Observations and comments about state government by State Representative Robert W. Pritchard.
The State’s new Health Insurance contract took another detour last week thus adding to the confusion, frustration and justifiable concern of state employees and retirees. Enrollment in one of the plan options must still be made by the close of business on Friday June 17.
Last Friday a circuit judge in Sangamon County issued a temporary restraining order against Governor Pat Quinn’s administration – ordering it to stop implementation of the Open Access Plan (OAP) contracts while the court litigates the underlying claims made by Health Alliance and Humana. The Governor has indicated that he intends to appeal the decision of the circuit court.
In response to Friday’s ruling, the Commission on Government Forecasting and Accountability (COGFA) voted on June 14 to give the Governor the authority to enter into 90 day emergency group health insurance contracts with the current providers of insurance. The Quinn administration believes they could have the contracts finalized as soon as today or Thursday.

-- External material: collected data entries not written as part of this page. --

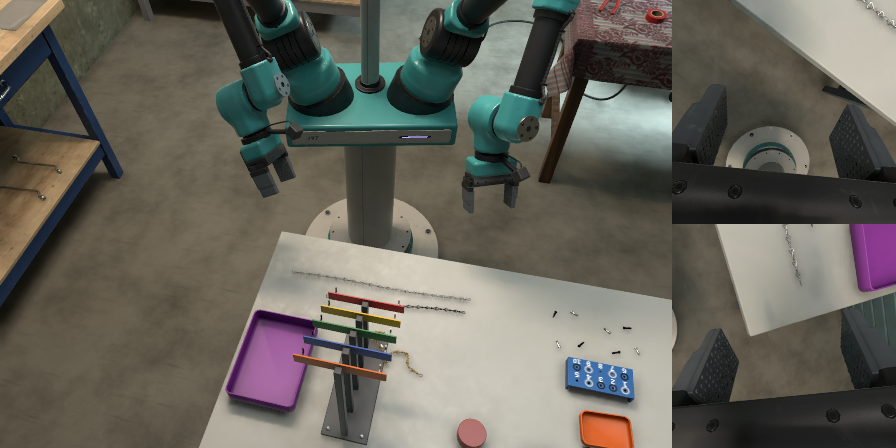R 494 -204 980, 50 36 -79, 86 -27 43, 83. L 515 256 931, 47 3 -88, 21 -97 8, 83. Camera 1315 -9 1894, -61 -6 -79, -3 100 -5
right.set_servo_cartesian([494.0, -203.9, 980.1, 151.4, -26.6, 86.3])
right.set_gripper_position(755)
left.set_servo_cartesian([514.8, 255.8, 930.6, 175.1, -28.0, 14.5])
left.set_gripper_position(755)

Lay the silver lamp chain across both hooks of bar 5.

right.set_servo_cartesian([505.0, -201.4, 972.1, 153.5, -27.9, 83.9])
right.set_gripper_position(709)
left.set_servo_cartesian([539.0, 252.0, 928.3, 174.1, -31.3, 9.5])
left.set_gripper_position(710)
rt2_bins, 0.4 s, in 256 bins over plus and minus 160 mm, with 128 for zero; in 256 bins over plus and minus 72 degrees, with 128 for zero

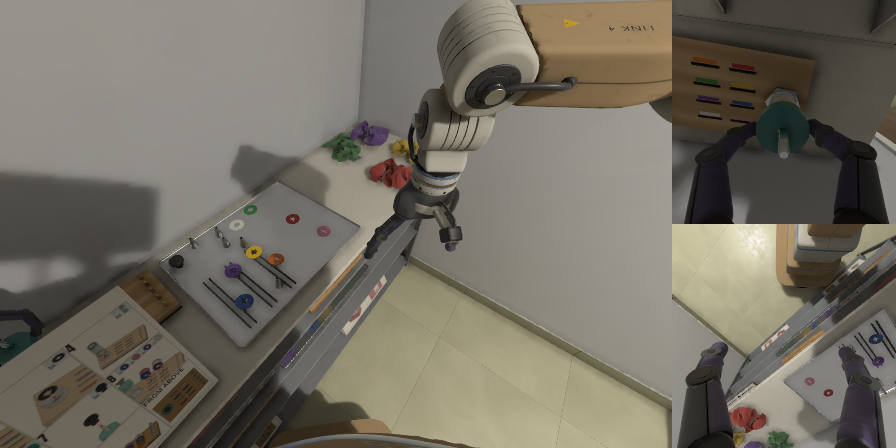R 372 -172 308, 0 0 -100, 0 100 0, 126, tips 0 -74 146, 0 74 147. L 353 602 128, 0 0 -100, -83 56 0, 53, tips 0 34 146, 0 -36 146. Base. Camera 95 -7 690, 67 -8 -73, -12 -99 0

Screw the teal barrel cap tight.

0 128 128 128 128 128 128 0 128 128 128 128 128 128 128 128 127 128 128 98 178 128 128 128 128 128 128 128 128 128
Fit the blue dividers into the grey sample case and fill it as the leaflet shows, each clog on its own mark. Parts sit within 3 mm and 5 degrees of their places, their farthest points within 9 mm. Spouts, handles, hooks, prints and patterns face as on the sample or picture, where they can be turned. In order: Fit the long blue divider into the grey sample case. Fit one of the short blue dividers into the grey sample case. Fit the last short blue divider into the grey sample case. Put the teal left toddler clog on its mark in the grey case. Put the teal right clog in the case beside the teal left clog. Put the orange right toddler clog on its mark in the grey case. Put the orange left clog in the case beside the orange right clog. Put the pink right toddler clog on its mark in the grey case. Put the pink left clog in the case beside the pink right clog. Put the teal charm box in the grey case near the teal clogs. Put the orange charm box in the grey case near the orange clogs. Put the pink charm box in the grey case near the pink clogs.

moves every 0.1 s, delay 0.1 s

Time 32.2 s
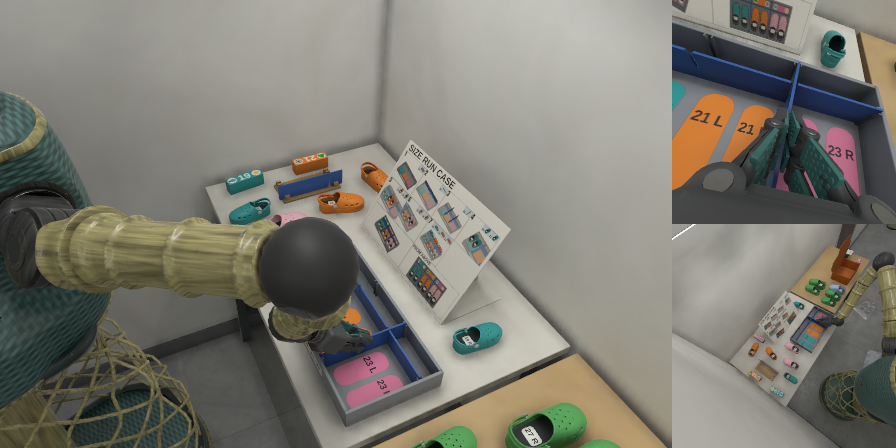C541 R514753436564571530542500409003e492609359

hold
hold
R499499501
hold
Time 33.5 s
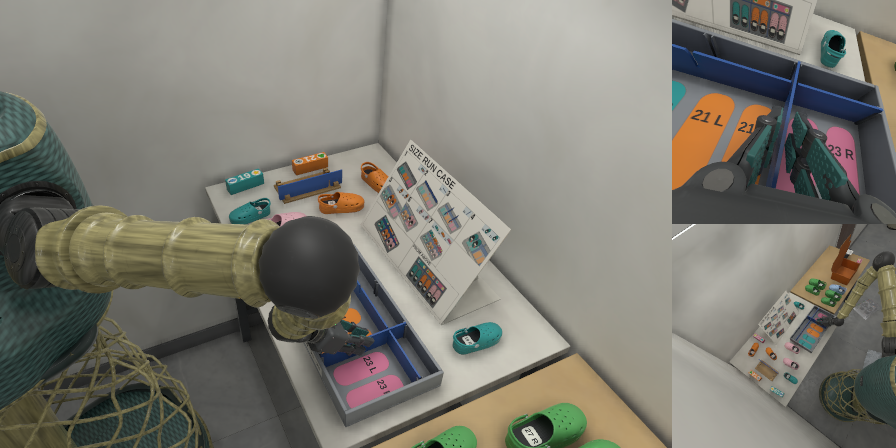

As information becomes available, it will be emailed to plan members and posted on the Illinois Department of Central Management Services (CMS) website: (www.benefitschoice.il.gov). Look for the plan based on your employment (such as State Employee Insurance and Benefit Programs, Teachers’ Retirement Insurance Program, etc.).
As contracts are finalized, the CMS website will be able to provide the most up-to-date information available. I ask that you please share this email and information with other state employees, teachers and retirees that you may know.
Again let me say that the confusion about the new insurance plan has resulted from the Governor’s decision to change providers, the appeals made by the insurance companies who lost the contract, and the failure of the new providers to have a state-wide network of doctors and hospitals that are preferred by employees and retirees. I have been involved in legislative efforts to overturn, delay and modify the Governor’s actions. The resulting confusion and concern among employees and retirees was unnecessary.
While not all of the information regarding the 90-day plan extension has been finalized, I want to pass along the following questions and answers (Q & A) from CMS that were published today in the State Journal-Register newspaper in Springfield.
Questions and answers
Q: How soon will there be more managed-care options available to members of the state of Illinois group health insurance plan?
A: Emergency 90-day contracts could be finalized as soon as today or Thursday, in which case information will be emailed to plan members and posted on the Web site of the Illinois Department of Central Management Services (www.benefitschoice.il.gov).
Q: If a member is already covered by Health Alliance, HealthLink OAP or Humana HMO and hasn’t made a decision on a health-care plan for fiscal 2012, and the state is able to offer 90-day contracts with those three plans, does the member have to notify the state to continue coverage?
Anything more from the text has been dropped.